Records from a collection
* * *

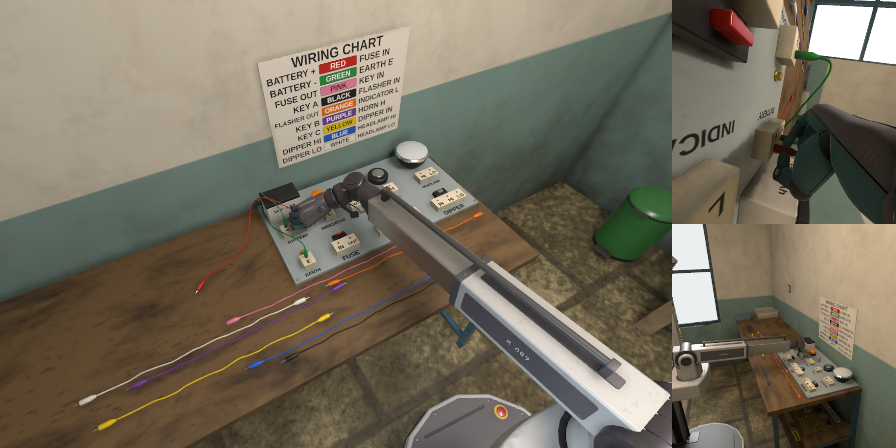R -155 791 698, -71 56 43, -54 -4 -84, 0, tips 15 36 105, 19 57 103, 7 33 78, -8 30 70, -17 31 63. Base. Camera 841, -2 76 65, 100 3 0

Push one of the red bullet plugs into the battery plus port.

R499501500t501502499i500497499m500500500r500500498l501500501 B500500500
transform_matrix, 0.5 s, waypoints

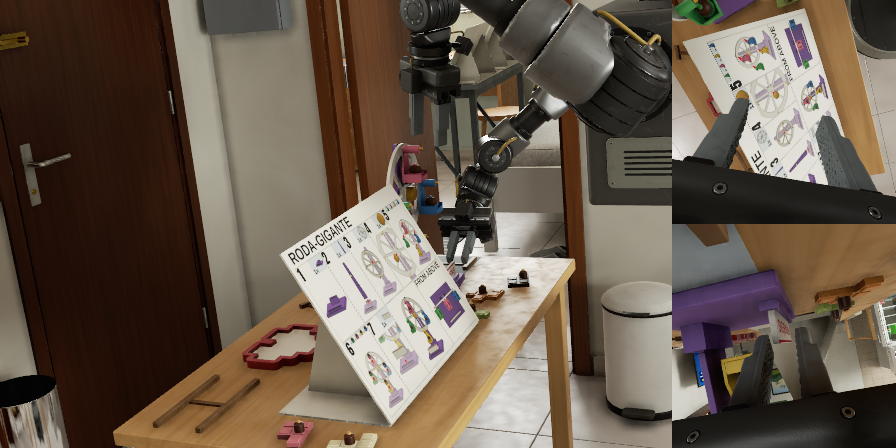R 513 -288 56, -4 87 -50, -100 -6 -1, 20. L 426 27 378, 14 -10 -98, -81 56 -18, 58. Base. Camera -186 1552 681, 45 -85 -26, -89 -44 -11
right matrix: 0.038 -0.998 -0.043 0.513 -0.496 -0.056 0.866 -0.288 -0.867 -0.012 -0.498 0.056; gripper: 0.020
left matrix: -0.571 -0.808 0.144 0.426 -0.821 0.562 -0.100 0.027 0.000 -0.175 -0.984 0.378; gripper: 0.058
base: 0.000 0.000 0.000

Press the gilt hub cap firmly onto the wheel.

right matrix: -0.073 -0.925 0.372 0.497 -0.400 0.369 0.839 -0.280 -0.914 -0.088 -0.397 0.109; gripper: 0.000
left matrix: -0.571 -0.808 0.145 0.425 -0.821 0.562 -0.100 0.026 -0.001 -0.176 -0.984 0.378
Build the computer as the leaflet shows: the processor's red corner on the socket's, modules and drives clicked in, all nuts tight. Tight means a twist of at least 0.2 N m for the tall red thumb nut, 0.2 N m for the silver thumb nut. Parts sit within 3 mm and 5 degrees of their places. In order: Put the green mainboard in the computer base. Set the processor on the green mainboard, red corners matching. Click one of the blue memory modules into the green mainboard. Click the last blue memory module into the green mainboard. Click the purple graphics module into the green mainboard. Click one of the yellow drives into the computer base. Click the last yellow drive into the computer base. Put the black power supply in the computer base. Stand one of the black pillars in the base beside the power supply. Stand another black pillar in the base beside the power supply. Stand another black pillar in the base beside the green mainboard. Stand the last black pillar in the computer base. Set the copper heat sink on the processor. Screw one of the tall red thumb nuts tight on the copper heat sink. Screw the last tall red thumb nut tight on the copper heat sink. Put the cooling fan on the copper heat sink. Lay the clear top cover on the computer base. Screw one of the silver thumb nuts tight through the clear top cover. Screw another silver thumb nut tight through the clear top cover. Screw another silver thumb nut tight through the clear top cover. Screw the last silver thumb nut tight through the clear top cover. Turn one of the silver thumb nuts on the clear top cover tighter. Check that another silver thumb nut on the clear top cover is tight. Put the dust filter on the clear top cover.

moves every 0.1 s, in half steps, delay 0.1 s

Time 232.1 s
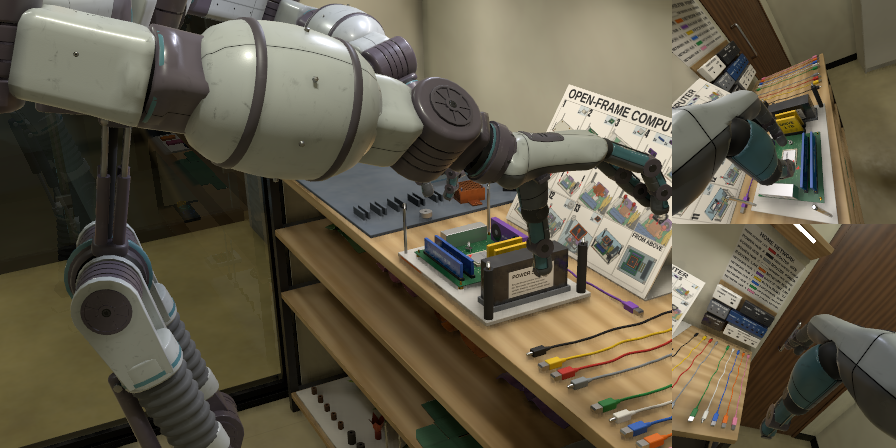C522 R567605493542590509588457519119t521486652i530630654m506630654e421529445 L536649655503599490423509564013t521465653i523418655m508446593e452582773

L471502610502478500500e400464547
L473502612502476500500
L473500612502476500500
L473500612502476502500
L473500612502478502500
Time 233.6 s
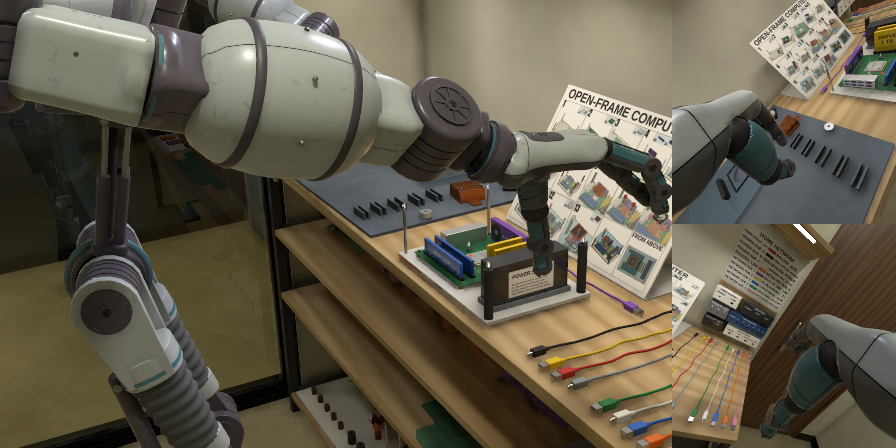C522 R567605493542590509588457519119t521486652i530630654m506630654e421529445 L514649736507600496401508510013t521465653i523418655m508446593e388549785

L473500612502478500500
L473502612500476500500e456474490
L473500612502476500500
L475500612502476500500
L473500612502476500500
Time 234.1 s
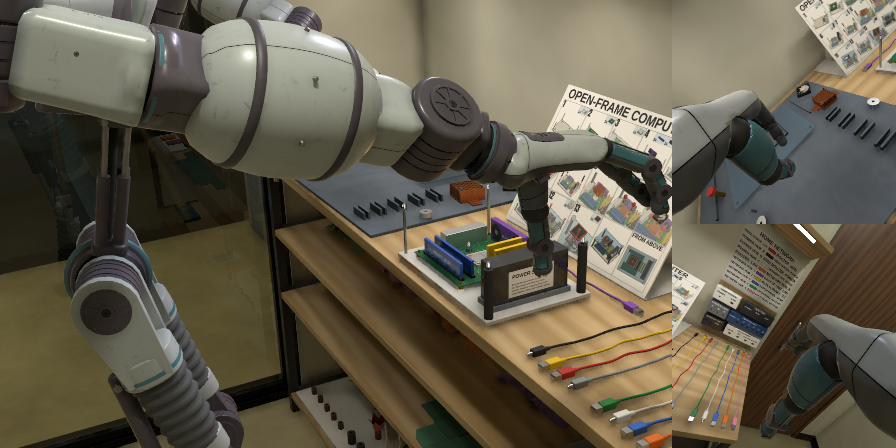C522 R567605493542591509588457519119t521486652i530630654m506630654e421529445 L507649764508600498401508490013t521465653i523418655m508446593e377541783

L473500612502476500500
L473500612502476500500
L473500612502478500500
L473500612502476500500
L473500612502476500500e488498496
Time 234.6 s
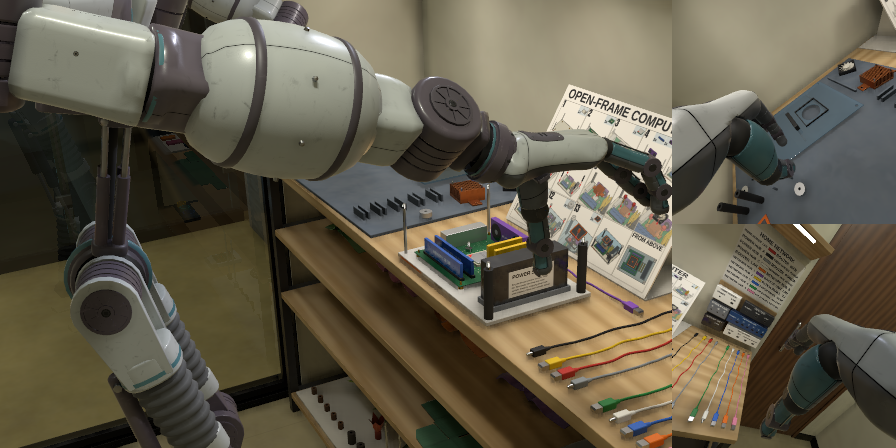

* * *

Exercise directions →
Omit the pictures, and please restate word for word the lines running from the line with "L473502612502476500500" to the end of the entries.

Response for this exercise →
L473502612502476500500
L473500612502476500500
L473500612502476502500
L473500612502478502500
Time 233.6 s
C522 R567605493542590509588457519119t521486652i530630654m506630654e421529445 L514649736507600496401508510013t521465653i523418655m508446593e388549785

L473500612502478500500
L473502612500476500500e456474490
L473500612502476500500
L475500612502476500500
L473500612502476500500
Time 234.1 s
C522 R567605493542591509588457519119t521486652i530630654m506630654e421529445 L507649764508600498401508490013t521465653i523418655m508446593e377541783

L473500612502476500500
L473500612502476500500
L473500612502478500500
L473500612502476500500
L473500612502476500500e488498496
Time 234.6 s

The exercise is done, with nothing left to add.